Eli5: how does a program like chatgp actually “learn” something


Is there a fundamental difference between how a program like chatgp learns and how a human learns?

In: 2

At the basic level, different weightings in its giant neural network are adjusted to get an expected (or roughly similar to expected) output.
Simplified a bit, it’s “guessing algorithm” is retuned so that it gives a specific output for a given input.

Machine-learning systems like GPT “learn” through a number of techniques, none of which is anything like Human learning. It’s more like breeding animals.

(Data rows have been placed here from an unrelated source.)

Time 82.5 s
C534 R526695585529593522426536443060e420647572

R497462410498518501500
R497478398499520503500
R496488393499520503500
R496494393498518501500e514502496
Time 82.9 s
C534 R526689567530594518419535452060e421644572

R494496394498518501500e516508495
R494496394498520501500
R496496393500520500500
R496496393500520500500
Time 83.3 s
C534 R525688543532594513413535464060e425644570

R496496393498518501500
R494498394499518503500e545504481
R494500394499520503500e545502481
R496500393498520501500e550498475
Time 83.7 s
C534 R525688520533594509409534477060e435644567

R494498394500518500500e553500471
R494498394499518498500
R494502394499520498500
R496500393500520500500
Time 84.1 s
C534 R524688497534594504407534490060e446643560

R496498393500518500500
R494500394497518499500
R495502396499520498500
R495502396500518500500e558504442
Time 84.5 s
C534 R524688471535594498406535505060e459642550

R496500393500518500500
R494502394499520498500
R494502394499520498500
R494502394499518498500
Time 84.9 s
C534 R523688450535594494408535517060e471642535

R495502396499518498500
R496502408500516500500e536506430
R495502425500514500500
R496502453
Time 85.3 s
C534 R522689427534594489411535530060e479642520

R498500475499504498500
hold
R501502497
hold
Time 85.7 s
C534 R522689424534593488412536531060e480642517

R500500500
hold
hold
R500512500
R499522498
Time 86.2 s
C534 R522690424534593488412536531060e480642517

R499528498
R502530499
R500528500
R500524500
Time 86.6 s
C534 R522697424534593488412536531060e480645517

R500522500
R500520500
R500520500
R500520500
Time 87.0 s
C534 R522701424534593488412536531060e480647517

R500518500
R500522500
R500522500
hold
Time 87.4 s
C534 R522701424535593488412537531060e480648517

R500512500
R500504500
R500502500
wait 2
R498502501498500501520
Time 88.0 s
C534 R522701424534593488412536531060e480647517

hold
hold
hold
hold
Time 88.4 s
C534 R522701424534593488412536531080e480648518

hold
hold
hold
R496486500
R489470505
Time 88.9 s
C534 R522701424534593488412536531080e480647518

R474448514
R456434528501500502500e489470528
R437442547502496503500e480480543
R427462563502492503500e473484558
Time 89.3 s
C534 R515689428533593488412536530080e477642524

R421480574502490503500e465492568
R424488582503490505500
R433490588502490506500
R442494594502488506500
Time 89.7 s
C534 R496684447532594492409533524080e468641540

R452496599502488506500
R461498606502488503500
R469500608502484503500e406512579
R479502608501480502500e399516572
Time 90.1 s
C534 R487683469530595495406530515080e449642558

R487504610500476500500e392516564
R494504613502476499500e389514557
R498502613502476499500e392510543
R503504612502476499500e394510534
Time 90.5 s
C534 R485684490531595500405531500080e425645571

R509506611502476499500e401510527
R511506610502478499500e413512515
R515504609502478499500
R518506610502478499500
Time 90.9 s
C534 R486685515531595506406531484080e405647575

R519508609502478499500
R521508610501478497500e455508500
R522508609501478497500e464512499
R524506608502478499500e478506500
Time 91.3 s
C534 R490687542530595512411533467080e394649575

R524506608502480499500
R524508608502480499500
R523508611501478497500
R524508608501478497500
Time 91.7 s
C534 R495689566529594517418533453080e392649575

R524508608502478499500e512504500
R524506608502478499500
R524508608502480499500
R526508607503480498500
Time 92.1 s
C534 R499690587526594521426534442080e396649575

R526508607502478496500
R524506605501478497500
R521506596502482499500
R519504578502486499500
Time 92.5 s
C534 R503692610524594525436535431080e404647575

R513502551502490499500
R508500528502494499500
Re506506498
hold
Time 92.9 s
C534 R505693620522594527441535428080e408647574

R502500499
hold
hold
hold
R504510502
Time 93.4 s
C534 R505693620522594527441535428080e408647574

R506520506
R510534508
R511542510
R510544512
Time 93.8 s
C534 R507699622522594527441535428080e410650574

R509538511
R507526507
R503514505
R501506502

Imagine an AI as a grid of numbers.

Start with 100,000 of these AI grids and fill them with random numbers.

Ask these grids to do something useful, like answer a question that you already know the answer to.

“Kill” all the AIs that get the answer wrong.

Take the ones that got the answer right and let them “breed”, creating new AIs with mixes of the numbers that got that answer right, plus some randomness added in.

Repeat that thousands or millions of times, with millions of questions that you already know the answers to.

The “descendants” (keeping with the animal metaphor) that survive can reliably answer questions correctly.

For Chat GPT, the “questions” are what do various types of writing on a variety of topics look like, and the answers are text that looks like a valid sentence, short essay, white paper, etc., but doesn’t have to be factual or correct because correctness isn’t what they’re looking for.

It’s important to note that it’s dicey to talk about AI with the same words we apply to humans. “Learning” really isn’t the same thing for a computer program, but it’s analogous.

There are different kinds of AI, and ChatGPT is one type called a Large Language Model (LLM). Oversimplifying, it takes giant amounts of text, especially conversations, and builds a model of what an actual conversation looks like. Plus, it takes all that text as a database, kind of like Google does when it indexes to give you search results. Google doesn’t really “know” anything, it just has a good database and a good algorithm for returning search results.

It’s also important to note that these LLMs are a bit better at having a conversation that looks right than at providing accurate information. In fact, if the text they’re trained on is consistently wrong about something, they will be too. They also make up text that fits their model of what an answer should look like, and sometimes what they make up is nonsense.

It’s a cool advancement, and they’ll keep getting refined and improved, but there are for sure shortfalls.

Chatgpt has for reference the entire internet as it existed up to 2021. You can go look at google for the string “Is there a fundamental difference between…” Now, in several examples (all of them actually,) look at the text after that. Further, look at how that phrase ‘leads to’ the words chatgpt and human. Chatgpt makes a summary of the text it finds related to the words you’re interested in, and returns that to you.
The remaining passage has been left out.